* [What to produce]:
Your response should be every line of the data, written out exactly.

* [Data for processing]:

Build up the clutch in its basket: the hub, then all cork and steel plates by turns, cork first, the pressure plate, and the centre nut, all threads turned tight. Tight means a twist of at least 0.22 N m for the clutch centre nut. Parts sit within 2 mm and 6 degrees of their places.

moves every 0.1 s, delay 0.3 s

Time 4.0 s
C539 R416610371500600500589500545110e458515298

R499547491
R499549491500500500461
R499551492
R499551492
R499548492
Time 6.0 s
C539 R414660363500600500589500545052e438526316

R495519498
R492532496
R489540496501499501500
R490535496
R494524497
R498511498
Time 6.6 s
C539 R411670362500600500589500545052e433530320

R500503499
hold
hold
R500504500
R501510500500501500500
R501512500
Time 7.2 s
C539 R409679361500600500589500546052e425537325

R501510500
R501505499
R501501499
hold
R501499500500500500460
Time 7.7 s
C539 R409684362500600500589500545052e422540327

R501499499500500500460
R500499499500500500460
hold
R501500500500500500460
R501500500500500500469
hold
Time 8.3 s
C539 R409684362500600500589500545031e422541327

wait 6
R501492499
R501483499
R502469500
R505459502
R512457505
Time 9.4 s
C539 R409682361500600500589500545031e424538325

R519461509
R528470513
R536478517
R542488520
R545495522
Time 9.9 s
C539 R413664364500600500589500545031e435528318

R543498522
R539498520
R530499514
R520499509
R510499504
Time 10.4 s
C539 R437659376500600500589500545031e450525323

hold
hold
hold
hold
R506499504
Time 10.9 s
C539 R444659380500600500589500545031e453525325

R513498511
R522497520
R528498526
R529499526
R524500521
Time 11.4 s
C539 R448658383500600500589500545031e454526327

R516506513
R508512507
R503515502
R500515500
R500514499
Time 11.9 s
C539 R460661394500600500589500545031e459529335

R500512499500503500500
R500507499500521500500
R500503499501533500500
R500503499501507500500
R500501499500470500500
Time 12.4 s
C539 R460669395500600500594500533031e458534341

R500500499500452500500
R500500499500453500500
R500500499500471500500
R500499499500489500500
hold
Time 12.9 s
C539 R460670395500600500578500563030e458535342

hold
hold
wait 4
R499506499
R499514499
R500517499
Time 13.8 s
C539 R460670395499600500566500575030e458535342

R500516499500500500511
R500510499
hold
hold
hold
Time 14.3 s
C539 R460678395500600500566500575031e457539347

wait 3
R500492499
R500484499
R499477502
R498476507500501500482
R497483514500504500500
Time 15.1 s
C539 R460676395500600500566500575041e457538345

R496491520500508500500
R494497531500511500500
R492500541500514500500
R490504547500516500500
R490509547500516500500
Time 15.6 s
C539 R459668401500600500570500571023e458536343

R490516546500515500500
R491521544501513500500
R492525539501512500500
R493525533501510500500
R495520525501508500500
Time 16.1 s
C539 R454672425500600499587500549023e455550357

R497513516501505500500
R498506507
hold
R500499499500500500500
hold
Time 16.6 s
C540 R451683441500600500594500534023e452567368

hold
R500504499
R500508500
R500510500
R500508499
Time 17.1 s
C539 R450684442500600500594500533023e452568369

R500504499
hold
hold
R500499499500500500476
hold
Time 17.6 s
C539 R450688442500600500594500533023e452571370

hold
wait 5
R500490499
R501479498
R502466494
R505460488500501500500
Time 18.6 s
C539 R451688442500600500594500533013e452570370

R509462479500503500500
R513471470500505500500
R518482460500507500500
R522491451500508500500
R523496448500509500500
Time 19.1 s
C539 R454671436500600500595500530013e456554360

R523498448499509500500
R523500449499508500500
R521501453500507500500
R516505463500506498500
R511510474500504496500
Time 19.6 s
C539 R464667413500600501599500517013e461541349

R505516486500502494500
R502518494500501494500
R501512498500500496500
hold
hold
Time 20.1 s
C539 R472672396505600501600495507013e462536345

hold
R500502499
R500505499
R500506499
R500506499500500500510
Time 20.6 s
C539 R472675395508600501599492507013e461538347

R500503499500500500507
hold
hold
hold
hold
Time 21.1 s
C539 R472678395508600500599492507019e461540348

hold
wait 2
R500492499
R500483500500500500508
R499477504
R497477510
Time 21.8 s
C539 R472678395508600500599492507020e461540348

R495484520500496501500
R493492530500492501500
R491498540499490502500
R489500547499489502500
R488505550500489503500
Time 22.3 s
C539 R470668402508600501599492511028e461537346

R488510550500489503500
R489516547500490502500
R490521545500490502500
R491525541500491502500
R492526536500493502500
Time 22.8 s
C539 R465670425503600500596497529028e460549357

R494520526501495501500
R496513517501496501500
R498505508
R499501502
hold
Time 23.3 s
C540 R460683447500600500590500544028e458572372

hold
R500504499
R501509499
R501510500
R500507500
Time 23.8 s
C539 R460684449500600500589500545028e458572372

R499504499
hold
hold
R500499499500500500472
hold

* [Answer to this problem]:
Build up the clutch in its basket: the hub, then all cork and steel plates by turns, cork first, the pressure plate, and the centre nut, all threads turned tight. Tight means a twist of at least 0.22 N m for the clutch centre nut. Parts sit within 2 mm and 6 degrees of their places.

moves every 0.1 s, delay 0.3 s

Time 4.0 s
C539 R416610371500600500589500545110e458515298

R499547491
R499549491500500500461
R499551492
R499551492
R499548492
Time 6.0 s
C539 R414660363500600500589500545052e438526316

R495519498
R492532496
R489540496501499501500
R490535496
R494524497
R498511498
Time 6.6 s
C539 R411670362500600500589500545052e433530320

R500503499
hold
hold
R500504500
R501510500500501500500
R501512500
Time 7.2 s
C539 R409679361500600500589500546052e425537325

R501510500
R501505499
R501501499
hold
R501499500500500500460
Time 7.7 s
C539 R409684362500600500589500545052e422540327

R501499499500500500460
R500499499500500500460
hold
R501500500500500500460
R501500500500500500469
hold
Time 8.3 s
C539 R409684362500600500589500545031e422541327

wait 6
R501492499
R501483499
R502469500
R505459502
R512457505
Time 9.4 s
C539 R409682361500600500589500545031e424538325

R519461509
R528470513
R536478517
R542488520
R545495522
Time 9.9 s
C539 R413664364500600500589500545031e435528318

R543498522
R539498520
R530499514
R520499509
R510499504
Time 10.4 s
C539 R437659376500600500589500545031e450525323

hold
hold
hold
hold
R506499504
Time 10.9 s
C539 R444659380500600500589500545031e453525325

R513498511
R522497520
R528498526
R529499526
R524500521
Time 11.4 s
C539 R448658383500600500589500545031e454526327

R516506513
R508512507
R503515502
R500515500
R500514499
Time 11.9 s
C539 R460661394500600500589500545031e459529335

R500512499500503500500
R500507499500521500500
R500503499501533500500
R500503499501507500500
R500501499500470500500
Time 12.4 s
C539 R460669395500600500594500533031e458534341

R500500499500452500500
R500500499500453500500
R500500499500471500500
R500499499500489500500
hold
Time 12.9 s
C539 R460670395500600500578500563030e458535342

hold
hold
wait 4
R499506499
R499514499
R500517499
Time 13.8 s
C539 R460670395499600500566500575030e458535342

R500516499500500500511
R500510499
hold
hold
hold
Time 14.3 s
C539 R460678395500600500566500575031e457539347

wait 3
R500492499
R500484499
R499477502
R498476507500501500482
R497483514500504500500
Time 15.1 s
C539 R460676395500600500566500575041e457538345

R496491520500508500500
R494497531500511500500
R492500541500514500500
R490504547500516500500
R490509547500516500500
Time 15.6 s
C539 R459668401500600500570500571023e458536343

R490516546500515500500
R491521544501513500500
R492525539501512500500
R493525533501510500500
R495520525501508500500
Time 16.1 s
C539 R454672425500600499587500549023e455550357

R497513516501505500500
R498506507
hold
R500499499500500500500
hold
Time 16.6 s
C540 R451683441500600500594500534023e452567368

hold
R500504499
R500508500
R500510500
R500508499
Time 17.1 s
C539 R450684442500600500594500533023e452568369

R500504499
hold
hold
R500499499500500500476
hold
Time 17.6 s
C539 R450688442500600500594500533023e452571370

hold
wait 5
R500490499
R501479498
R502466494
R505460488500501500500
Time 18.6 s
C539 R451688442500600500594500533013e452570370

R509462479500503500500
R513471470500505500500
R518482460500507500500
R522491451500508500500
R523496448500509500500
Time 19.1 s
C539 R454671436500600500595500530013e456554360

R523498448499509500500
R523500449499508500500
R521501453500507500500
R516505463500506498500
R511510474500504496500
Time 19.6 s
C539 R464667413500600501599500517013e461541349

R505516486500502494500
R502518494500501494500
R501512498500500496500
hold
hold
Time 20.1 s
C539 R472672396505600501600495507013e462536345

hold
R500502499
R500505499
R500506499
R500506499500500500510
Time 20.6 s
C539 R472675395508600501599492507013e461538347

R500503499500500500507
hold
hold
hold
hold
Time 21.1 s
C539 R472678395508600500599492507019e461540348

hold
wait 2
R500492499
R500483500500500500508
R499477504
R497477510
Time 21.8 s
C539 R472678395508600500599492507020e461540348

R495484520500496501500
R493492530500492501500
R491498540499490502500
R489500547499489502500
R488505550500489503500
Time 22.3 s
C539 R470668402508600501599492511028e461537346

R488510550500489503500
R489516547500490502500
R490521545500490502500
R491525541500491502500
R492526536500493502500
Time 22.8 s
C539 R465670425503600500596497529028e460549357

R494520526501495501500
R496513517501496501500
R498505508
R499501502
hold
Time 23.3 s
C540 R460683447500600500590500544028e458572372

hold
R500504499
R501509499
R501510500
R500507500
Time 23.8 s
C539 R460684449500600500589500545028e458572372

R499504499
hold
hold
R500499499500500500472
hold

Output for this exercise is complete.